|Commercial Realtors - Get your price and market facts together.|
When a commercial real estate client approaches you to sell or lease their property they will have a predetermined idea of price or rental as the case may be. They will however test you to see if your price or rental expectations match theirs. They will also want to apply their ideas in the sale or lease process with regards to marketing and negotiating. Here are some tips from our Newsletter this week.
So the entire listing process is actually a negotiation; that negotiation allows you to get a listing that is correctly formulated for marketing, inspections, and closure. If the listing is incorrectly structured, it can be a very big time wasting exercise for the agent. A confident approach to the listing of any property is required.
Price HurdlesIn most instances, the price or rental required by the client or property owner will usually be at the high end of the existing market evidence. In some cases the price or rental that they require could be almost unachievable and well beyond any comparable evidence. The question will be whether you want to take on the property as a listing and market it under those conditions.
Some agents will take on anything, believing that they can condition the client into the correct price range or method of sale or lease. That is a strategic decision that can be made individually however make the right decision based on what you see and know about the client. On a personal basis, I would not waste time with property owners that show little flexibility to prevailing market conditions.
Don't Waste Your TimeSome property owners can be a total waste of time as clients due to some or all of the following:
- Unrealistic expectations with price or rental
- Reluctance to commit to paying marketing funds as part of promoting their property
- Failure to be fully open and trusting with the agent working on their behalf
- Lack of flexibility when it comes to the method of sale or the method of lease
- A tendency to work with many agents in an open listing situation
- Lack of motivation when it comes to a property decision or negotiation
So we can take one of the most important issues here and review it has to strategy and approach. It is the factor of price. A property that is too highly priced is likely to stay on the market for a very long time. Within approximately 90 days the listing will become stale and old news. This does nothing for the image of the agent as a professional and expert in the local area.

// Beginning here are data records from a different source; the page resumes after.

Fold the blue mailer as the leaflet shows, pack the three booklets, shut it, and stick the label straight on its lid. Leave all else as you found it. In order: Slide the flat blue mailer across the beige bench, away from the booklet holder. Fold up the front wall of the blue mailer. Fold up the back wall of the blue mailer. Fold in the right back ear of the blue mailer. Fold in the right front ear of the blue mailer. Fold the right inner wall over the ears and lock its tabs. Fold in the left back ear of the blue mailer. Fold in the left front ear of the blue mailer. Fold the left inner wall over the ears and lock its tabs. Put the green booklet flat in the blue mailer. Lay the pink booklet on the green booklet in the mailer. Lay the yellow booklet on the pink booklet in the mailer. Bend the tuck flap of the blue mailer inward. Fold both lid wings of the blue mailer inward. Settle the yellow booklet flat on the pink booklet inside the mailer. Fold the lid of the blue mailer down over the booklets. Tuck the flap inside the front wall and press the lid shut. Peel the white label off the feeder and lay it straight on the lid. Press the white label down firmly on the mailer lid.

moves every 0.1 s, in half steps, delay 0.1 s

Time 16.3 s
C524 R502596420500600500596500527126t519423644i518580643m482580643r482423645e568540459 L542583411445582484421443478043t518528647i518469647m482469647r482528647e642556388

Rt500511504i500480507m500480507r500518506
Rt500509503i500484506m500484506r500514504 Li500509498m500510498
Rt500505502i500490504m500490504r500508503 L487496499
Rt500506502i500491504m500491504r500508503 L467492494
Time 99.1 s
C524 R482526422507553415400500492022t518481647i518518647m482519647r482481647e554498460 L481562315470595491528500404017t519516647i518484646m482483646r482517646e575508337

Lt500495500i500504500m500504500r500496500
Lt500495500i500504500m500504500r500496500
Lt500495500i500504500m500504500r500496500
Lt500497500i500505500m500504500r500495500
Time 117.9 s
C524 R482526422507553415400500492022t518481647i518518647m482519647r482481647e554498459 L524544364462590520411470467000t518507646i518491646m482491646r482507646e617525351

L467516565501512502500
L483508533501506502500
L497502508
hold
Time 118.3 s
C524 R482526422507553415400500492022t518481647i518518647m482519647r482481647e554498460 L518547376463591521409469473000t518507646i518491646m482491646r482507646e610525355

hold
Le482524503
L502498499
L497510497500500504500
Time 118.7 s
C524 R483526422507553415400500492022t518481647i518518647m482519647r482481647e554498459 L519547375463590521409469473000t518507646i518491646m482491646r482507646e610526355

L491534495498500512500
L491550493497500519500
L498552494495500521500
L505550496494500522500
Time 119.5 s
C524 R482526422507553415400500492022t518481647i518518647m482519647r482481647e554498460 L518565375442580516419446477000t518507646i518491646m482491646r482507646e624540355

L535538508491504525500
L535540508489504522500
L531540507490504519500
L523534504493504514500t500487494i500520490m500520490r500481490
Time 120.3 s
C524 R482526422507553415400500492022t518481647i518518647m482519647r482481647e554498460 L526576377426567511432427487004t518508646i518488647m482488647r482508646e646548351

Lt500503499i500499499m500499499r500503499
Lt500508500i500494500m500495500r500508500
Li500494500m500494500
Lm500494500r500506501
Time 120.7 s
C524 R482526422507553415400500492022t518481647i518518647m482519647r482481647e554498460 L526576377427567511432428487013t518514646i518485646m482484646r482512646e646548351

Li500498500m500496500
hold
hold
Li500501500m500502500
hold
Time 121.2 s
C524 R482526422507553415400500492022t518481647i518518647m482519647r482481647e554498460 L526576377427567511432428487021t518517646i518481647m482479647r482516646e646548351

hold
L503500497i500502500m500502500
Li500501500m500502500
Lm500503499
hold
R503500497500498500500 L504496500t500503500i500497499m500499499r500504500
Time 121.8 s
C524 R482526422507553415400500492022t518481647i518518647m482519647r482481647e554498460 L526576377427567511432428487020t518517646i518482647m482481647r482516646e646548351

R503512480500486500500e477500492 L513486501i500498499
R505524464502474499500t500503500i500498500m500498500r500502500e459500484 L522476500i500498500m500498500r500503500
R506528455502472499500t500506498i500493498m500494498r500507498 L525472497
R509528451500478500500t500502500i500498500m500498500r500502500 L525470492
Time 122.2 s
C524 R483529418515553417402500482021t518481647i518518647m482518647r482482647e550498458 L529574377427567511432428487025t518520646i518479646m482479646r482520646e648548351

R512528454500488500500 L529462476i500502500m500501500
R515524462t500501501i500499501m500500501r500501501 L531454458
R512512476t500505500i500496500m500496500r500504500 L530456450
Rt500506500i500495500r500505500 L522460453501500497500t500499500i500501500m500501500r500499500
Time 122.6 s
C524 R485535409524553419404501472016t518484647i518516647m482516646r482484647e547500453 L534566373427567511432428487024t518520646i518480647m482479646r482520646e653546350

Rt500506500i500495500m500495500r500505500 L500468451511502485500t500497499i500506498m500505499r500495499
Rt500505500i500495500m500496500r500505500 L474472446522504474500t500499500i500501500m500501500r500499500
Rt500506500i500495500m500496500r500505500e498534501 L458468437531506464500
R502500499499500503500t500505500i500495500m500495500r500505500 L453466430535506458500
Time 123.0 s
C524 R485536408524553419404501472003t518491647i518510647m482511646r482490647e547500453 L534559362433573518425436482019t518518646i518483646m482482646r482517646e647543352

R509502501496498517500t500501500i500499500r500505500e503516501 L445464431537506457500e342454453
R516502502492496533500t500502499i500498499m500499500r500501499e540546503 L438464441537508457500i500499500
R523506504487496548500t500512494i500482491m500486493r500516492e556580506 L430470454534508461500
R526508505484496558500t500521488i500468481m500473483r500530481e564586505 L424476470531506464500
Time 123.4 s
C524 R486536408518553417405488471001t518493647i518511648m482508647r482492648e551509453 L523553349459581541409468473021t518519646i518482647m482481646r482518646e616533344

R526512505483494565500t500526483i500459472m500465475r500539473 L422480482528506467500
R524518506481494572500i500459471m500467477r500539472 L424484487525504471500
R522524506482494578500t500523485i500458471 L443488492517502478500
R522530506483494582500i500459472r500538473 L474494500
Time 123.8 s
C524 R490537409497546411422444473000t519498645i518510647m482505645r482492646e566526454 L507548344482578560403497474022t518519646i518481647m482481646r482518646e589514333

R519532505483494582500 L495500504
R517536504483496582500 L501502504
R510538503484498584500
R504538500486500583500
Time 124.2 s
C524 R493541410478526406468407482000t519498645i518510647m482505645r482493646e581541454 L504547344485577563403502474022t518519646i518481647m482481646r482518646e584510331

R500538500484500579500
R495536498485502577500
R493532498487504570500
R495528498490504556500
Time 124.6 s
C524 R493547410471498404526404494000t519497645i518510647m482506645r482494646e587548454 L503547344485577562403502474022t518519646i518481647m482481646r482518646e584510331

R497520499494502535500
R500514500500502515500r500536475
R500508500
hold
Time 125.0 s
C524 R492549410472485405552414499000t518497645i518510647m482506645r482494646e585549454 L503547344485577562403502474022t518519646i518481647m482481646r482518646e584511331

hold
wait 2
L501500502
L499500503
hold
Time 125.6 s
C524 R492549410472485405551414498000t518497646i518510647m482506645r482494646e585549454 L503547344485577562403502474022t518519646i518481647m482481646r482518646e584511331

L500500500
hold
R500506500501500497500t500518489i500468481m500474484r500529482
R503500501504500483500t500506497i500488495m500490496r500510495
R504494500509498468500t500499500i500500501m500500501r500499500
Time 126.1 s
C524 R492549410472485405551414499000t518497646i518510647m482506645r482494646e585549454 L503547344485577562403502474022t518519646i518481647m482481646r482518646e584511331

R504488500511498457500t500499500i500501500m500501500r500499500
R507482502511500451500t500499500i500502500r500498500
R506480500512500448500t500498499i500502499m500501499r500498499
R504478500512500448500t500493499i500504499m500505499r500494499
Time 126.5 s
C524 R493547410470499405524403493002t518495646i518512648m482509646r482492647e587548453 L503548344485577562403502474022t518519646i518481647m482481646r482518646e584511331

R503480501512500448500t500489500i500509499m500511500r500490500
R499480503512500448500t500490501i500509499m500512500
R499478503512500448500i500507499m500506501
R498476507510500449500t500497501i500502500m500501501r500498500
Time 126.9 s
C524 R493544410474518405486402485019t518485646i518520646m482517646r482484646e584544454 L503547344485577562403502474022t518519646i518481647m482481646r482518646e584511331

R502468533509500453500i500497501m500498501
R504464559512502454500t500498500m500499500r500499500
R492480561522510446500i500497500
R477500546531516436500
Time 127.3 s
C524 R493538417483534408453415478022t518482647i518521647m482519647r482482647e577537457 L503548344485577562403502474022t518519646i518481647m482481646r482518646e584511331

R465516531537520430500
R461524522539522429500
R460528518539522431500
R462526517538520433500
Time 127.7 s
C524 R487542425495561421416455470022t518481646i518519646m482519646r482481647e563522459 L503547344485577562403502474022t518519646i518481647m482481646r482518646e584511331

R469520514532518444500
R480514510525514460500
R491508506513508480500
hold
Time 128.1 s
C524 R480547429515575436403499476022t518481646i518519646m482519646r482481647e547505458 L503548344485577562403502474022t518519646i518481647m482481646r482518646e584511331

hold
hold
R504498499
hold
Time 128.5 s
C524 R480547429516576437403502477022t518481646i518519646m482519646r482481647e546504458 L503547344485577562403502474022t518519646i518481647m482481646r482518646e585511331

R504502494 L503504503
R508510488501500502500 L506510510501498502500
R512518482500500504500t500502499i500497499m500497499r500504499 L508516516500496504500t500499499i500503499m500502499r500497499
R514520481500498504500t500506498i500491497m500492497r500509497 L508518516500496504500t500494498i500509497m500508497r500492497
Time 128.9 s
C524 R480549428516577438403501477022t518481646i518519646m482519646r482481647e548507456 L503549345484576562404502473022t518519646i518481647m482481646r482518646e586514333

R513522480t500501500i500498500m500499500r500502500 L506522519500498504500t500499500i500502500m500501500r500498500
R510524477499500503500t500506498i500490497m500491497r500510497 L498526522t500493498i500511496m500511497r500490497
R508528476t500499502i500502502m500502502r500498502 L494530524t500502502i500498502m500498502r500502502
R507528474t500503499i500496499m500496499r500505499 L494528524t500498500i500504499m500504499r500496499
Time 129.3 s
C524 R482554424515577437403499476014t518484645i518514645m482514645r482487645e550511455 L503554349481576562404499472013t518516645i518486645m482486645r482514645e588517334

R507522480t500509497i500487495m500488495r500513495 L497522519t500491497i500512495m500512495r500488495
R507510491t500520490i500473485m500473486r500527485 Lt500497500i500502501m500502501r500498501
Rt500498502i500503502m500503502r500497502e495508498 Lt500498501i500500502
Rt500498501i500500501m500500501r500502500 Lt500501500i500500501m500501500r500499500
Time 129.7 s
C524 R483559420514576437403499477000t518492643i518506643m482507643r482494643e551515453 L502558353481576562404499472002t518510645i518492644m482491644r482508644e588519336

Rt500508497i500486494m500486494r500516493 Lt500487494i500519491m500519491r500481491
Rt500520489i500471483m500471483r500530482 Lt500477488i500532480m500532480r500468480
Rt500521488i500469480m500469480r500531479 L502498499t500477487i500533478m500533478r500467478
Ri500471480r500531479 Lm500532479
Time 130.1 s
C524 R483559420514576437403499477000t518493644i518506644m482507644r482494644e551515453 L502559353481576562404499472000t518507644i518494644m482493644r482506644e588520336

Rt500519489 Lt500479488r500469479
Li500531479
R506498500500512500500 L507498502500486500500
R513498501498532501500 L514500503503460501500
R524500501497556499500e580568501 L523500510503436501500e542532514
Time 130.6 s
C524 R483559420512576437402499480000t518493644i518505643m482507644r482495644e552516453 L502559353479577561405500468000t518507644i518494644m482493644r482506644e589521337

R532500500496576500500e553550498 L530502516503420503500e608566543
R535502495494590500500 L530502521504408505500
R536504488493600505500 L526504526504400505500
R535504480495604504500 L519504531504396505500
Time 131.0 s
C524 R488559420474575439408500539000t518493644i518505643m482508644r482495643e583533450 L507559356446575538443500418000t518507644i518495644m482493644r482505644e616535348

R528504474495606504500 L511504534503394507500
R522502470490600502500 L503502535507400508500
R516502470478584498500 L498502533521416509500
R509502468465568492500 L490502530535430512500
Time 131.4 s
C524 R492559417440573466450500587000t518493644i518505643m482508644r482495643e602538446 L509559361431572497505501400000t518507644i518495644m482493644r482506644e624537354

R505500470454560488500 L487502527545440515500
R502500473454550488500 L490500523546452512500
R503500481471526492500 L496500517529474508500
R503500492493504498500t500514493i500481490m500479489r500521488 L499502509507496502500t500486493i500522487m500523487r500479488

To support your estimate of price range with the client, the following strategy is useful:
- Visit other properties in the local area currently available for sale or lease. Take the necessary photographs and get details of the asking price or rental. Also seek details of the existing time on market as it applies to each listing. The improvements in each property should be relatively similar to the existing listing.
- Put together a history of other properties that have been sold or leased in the local area over the last 12 months. In commercial property this can be a challenge due to the unique nature of property improvements and location. If this is the case, you will need to break the price analysis back to a factor of yield or return on investment.
- Go through your database to see if you have some qualified prospects waiting for a property of this type. They may be suitable for an early inspection in the property marketing process. They can also give you feedback relative to the existing property price or rental.
The best property listings today are taken on an exclusive basis for a lengthy period of time. That allows the agency and the relative salesperson to formulate and activate the correct marketing strategy.
The marketing of commercial and retail property today is not an experiment; it is a specialised process requiring careful strategy. Protect your time as a professional in the industry by listing appropriately to the existing market conditions.